Solid progress

When we previously discussed the progress of immunotherapy within cancer treatment, some of the most exciting results were in the field of leukaemia and melanoma, with progress in other solid cancers lagging somewhat behind. In the UK, solid tumour-forming cancers account for the overwhelming majority of cancer mortality for both females and males, so similar progress in these areas could have a transformative impact on the prognosis for sufferers.

The CAR-T approaches so successful with blood cancers are undergoing active trials in the UK and have already been approved as a treatment by the US FDA. Such techniques extract, modify and reintroduce the patient's immune cells after engineering the ability to target the cancer. This has the advantage of precision over standard cytotoxic chemotherapies, but the disadvantage of complexity (with the cost and time implications that follow from that), alongside the risks of initiating a dangerous systemic immune response.

Recent work examining the role of adjuvants to stimulate immune response in cancer vaccination show increasing promise. Researchers from Stanford recently trialled the combination of two immune-stimulating agents introduced directly into tumour sites within both single- and multiple-tumour mouse-models. The immune stimulating agents, CpG ODN and an anti-OX40 antibody, are already in use with human subjects. The degree of response in the lab animals was striking, not only impacting the tumour at the introduction site, but causing spontaneous remission of metastasised tumours throughout the body. Of 90 mice treated, 87 were completely cured of lymphoma in the first pass, with the remaining three suffering a recurrence cured by a second pass of the treatment. Successful results were also found in mouse models of breast cancer, so the treatment exhibits a degree of generality that will be doubtless be explored in subsequent human trials. Since this technique involves no personalised immuno-engineering, as a potential treatment it would be relatively inexpensive and straightforward. While the usual caveats about translating animal results to humans apply, both agents are in use individually within currently ongoing trials, which may permit accelerated introduction of the second agent in certain cases to assess efficacy within humans for various cancer types.

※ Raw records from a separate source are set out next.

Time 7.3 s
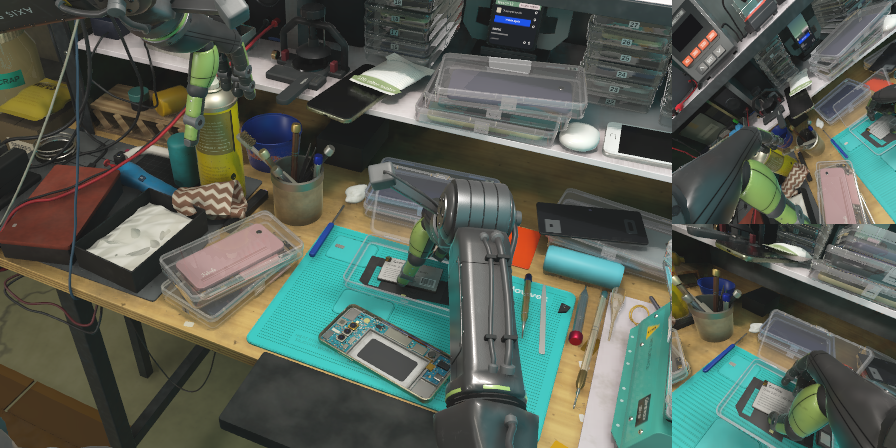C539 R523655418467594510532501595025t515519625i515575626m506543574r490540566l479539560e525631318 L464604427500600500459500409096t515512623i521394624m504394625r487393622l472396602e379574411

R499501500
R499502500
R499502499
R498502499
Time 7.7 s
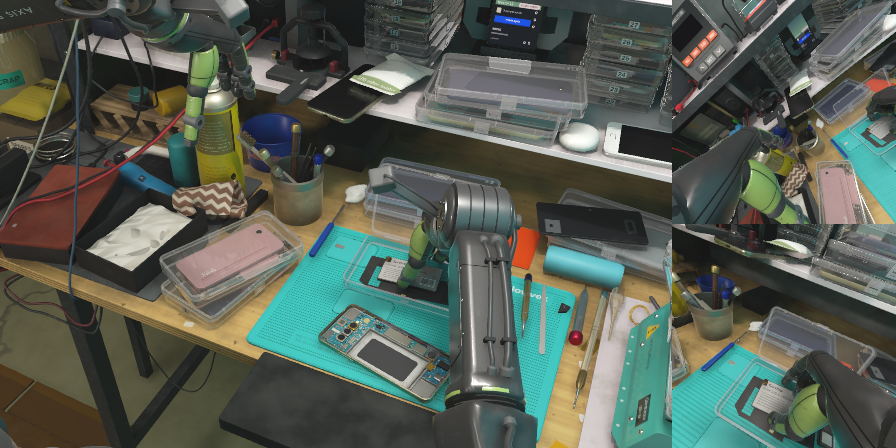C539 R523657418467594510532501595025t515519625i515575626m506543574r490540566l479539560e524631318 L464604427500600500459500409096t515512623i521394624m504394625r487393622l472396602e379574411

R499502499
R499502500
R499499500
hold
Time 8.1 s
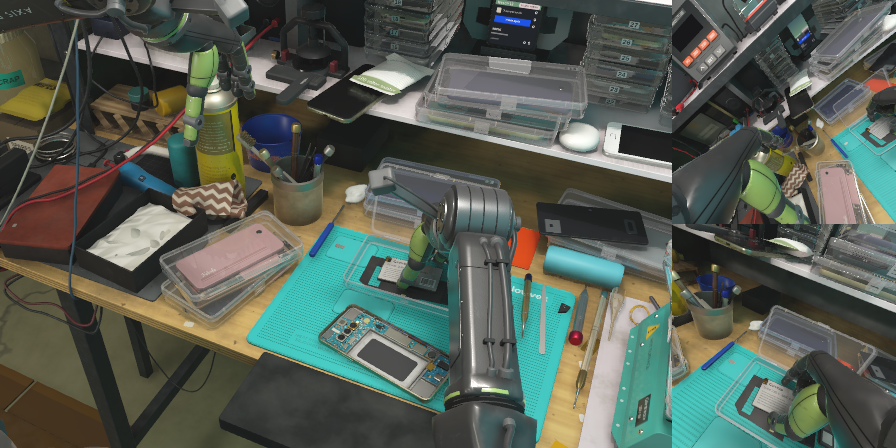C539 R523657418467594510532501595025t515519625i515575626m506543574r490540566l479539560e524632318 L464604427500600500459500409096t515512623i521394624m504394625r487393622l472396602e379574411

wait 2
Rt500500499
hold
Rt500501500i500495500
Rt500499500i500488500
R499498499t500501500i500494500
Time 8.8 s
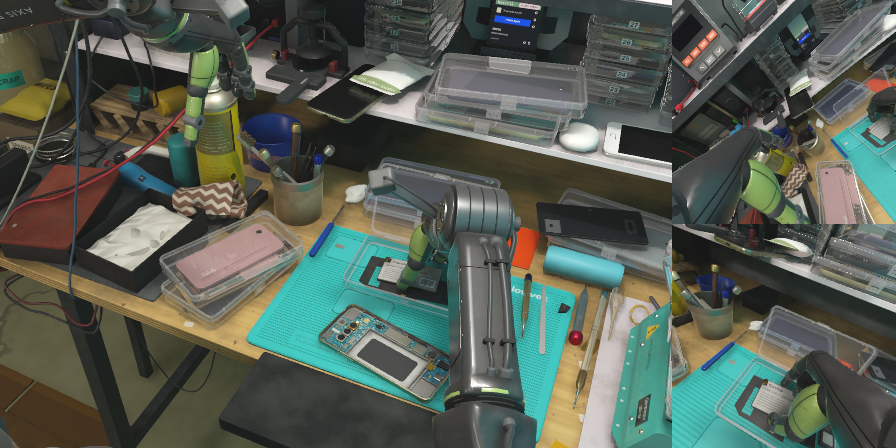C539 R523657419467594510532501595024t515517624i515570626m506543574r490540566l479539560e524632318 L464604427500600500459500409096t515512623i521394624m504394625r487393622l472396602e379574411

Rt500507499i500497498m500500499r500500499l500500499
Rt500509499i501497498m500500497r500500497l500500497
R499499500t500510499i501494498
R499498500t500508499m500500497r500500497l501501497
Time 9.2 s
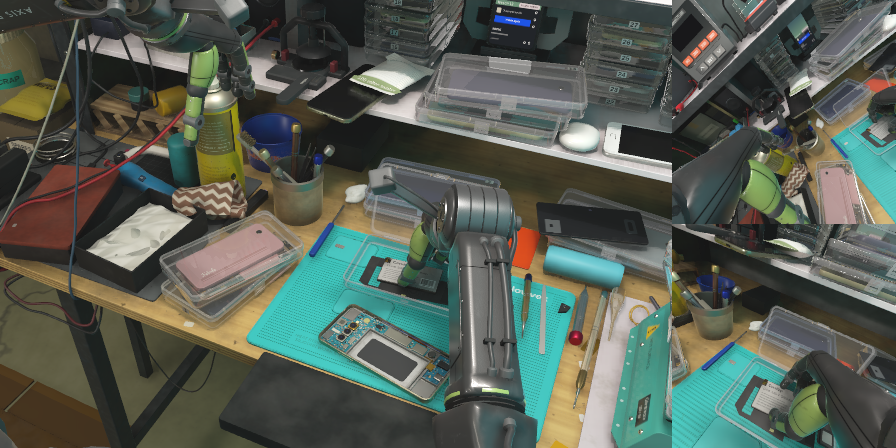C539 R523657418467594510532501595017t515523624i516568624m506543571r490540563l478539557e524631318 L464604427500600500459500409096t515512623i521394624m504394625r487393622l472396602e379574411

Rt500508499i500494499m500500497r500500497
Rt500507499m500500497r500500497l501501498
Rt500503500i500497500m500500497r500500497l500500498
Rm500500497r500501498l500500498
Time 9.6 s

Pancreatic cancers are infamously difficult to treat, with survival rates stubbornly low over the last four decades. One reason for this is that the disease remains hidden until a late stage. Nearly half of sufferers are diagnosed only after presenting for emergency treatment, by which time the disease is usually deeply established and resistant to therapy. However, a novel therapeutic approach re-purposes a well-known enemy of our immune system. Research teams led from London's QMU engineered adenovirus-variants to not only target pancreatic cancer, but also deliver a newly developed non-toxic form of the immunotherapy agent Interleukin-12, thus harnessing nature's own nanotechnology to find, infect and eliminate tumour cells. With further trialling such viral engineering may provide a method of delivering effective treatment in cases that were previously beyond hope.